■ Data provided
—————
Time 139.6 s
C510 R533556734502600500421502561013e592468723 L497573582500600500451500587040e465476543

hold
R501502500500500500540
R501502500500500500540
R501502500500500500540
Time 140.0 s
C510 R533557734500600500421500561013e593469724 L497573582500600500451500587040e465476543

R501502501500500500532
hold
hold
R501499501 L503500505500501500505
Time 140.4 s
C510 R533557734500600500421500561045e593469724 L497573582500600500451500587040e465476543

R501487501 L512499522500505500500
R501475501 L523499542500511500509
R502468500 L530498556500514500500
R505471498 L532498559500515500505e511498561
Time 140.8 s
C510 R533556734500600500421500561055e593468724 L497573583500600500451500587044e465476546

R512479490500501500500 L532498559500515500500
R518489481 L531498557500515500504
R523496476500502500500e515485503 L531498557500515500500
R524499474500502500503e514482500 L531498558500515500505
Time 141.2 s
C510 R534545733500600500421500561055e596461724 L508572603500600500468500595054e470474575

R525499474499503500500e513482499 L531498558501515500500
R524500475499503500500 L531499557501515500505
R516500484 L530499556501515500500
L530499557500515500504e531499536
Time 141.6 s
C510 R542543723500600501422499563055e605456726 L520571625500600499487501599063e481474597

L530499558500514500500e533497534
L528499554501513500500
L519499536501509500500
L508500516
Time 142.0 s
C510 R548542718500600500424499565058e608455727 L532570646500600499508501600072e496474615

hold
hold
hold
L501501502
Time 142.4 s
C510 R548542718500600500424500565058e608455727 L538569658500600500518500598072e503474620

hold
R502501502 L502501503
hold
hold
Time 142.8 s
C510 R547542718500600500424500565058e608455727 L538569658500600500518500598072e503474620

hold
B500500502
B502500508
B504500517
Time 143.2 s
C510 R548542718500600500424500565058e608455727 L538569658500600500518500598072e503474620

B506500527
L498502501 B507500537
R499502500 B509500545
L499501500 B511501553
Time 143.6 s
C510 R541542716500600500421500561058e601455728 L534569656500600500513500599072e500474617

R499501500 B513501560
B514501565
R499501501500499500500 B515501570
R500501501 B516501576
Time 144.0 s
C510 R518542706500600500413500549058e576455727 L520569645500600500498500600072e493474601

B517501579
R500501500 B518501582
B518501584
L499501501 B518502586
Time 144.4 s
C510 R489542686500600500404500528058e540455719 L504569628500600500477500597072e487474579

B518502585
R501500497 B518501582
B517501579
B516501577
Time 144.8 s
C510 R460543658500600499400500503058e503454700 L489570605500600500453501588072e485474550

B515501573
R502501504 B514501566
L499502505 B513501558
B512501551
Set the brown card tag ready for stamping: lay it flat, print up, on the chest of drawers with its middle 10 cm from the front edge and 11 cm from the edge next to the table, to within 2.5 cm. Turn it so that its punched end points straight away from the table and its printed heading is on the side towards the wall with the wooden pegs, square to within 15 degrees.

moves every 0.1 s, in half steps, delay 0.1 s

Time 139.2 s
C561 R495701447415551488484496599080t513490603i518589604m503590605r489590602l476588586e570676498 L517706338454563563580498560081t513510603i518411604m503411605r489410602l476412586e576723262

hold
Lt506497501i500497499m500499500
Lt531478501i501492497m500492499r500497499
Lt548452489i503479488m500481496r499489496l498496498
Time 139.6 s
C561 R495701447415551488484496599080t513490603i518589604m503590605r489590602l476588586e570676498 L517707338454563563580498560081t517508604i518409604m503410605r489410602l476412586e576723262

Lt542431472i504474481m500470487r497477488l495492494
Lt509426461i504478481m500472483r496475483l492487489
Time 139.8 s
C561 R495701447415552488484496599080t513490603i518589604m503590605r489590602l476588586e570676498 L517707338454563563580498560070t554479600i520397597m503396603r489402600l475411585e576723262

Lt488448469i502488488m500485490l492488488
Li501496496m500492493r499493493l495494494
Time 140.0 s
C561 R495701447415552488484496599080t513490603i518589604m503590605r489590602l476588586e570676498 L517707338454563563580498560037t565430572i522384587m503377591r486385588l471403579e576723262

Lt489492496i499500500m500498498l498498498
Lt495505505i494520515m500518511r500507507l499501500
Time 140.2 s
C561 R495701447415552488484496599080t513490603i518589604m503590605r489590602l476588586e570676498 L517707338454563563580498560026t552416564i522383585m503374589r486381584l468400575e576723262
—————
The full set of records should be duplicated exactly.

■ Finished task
Time 139.6 s
C510 R533556734502600500421502561013e592468723 L497573582500600500451500587040e465476543

hold
R501502500500500500540
R501502500500500500540
R501502500500500500540
Time 140.0 s
C510 R533557734500600500421500561013e593469724 L497573582500600500451500587040e465476543

R501502501500500500532
hold
hold
R501499501 L503500505500501500505
Time 140.4 s
C510 R533557734500600500421500561045e593469724 L497573582500600500451500587040e465476543

R501487501 L512499522500505500500
R501475501 L523499542500511500509
R502468500 L530498556500514500500
R505471498 L532498559500515500505e511498561
Time 140.8 s
C510 R533556734500600500421500561055e593468724 L497573583500600500451500587044e465476546

R512479490500501500500 L532498559500515500500
R518489481 L531498557500515500504
R523496476500502500500e515485503 L531498557500515500500
R524499474500502500503e514482500 L531498558500515500505
Time 141.2 s
C510 R534545733500600500421500561055e596461724 L508572603500600500468500595054e470474575

R525499474499503500500e513482499 L531498558501515500500
R524500475499503500500 L531499557501515500505
R516500484 L530499556501515500500
L530499557500515500504e531499536
Time 141.6 s
C510 R542543723500600501422499563055e605456726 L520571625500600499487501599063e481474597

L530499558500514500500e533497534
L528499554501513500500
L519499536501509500500
L508500516
Time 142.0 s
C510 R548542718500600500424499565058e608455727 L532570646500600499508501600072e496474615

hold
hold
hold
L501501502
Time 142.4 s
C510 R548542718500600500424500565058e608455727 L538569658500600500518500598072e503474620

hold
R502501502 L502501503
hold
hold
Time 142.8 s
C510 R547542718500600500424500565058e608455727 L538569658500600500518500598072e503474620

hold
B500500502
B502500508
B504500517
Time 143.2 s
C510 R548542718500600500424500565058e608455727 L538569658500600500518500598072e503474620

B506500527
L498502501 B507500537
R499502500 B509500545
L499501500 B511501553
Time 143.6 s
C510 R541542716500600500421500561058e601455728 L534569656500600500513500599072e500474617

R499501500 B513501560
B514501565
R499501501500499500500 B515501570
R500501501 B516501576
Time 144.0 s
C510 R518542706500600500413500549058e576455727 L520569645500600500498500600072e493474601

B517501579
R500501500 B518501582
B518501584
L499501501 B518502586
Time 144.4 s
C510 R489542686500600500404500528058e540455719 L504569628500600500477500597072e487474579

B518502585
R501500497 B518501582
B517501579
B516501577
Time 144.8 s
C510 R460543658500600499400500503058e503454700 L489570605500600500453501588072e485474550

B515501573
R502501504 B514501566
L499502505 B513501558
B512501551
Set the brown card tag ready for stamping: lay it flat, print up, on the chest of drawers with its middle 10 cm from the front edge and 11 cm from the edge next to the table, to within 2.5 cm. Turn it so that its punched end points straight away from the table and its printed heading is on the side towards the wall with the wooden pegs, square to within 15 degrees.

moves every 0.1 s, in half steps, delay 0.1 s

Time 139.2 s
C561 R495701447415551488484496599080t513490603i518589604m503590605r489590602l476588586e570676498 L517706338454563563580498560081t513510603i518411604m503411605r489410602l476412586e576723262

hold
Lt506497501i500497499m500499500
Lt531478501i501492497m500492499r500497499
Lt548452489i503479488m500481496r499489496l498496498
Time 139.6 s
C561 R495701447415551488484496599080t513490603i518589604m503590605r489590602l476588586e570676498 L517707338454563563580498560081t517508604i518409604m503410605r489410602l476412586e576723262

Lt542431472i504474481m500470487r497477488l495492494
Lt509426461i504478481m500472483r496475483l492487489
Time 139.8 s
C561 R495701447415552488484496599080t513490603i518589604m503590605r489590602l476588586e570676498 L517707338454563563580498560070t554479600i520397597m503396603r489402600l475411585e576723262

Lt488448469i502488488m500485490l492488488
Li501496496m500492493r499493493l495494494
Time 140.0 s
C561 R495701447415552488484496599080t513490603i518589604m503590605r489590602l476588586e570676498 L517707338454563563580498560037t565430572i522384587m503377591r486385588l471403579e576723262

Lt489492496i499500500m500498498l498498498
Lt495505505i494520515m500518511r500507507l499501500
Time 140.2 s
C561 R495701447415552488484496599080t513490603i518589604m503590605r489590602l476588586e570676498 L517707338454563563580498560026t552416564i522383585m503374589r486381584l468400575e576723262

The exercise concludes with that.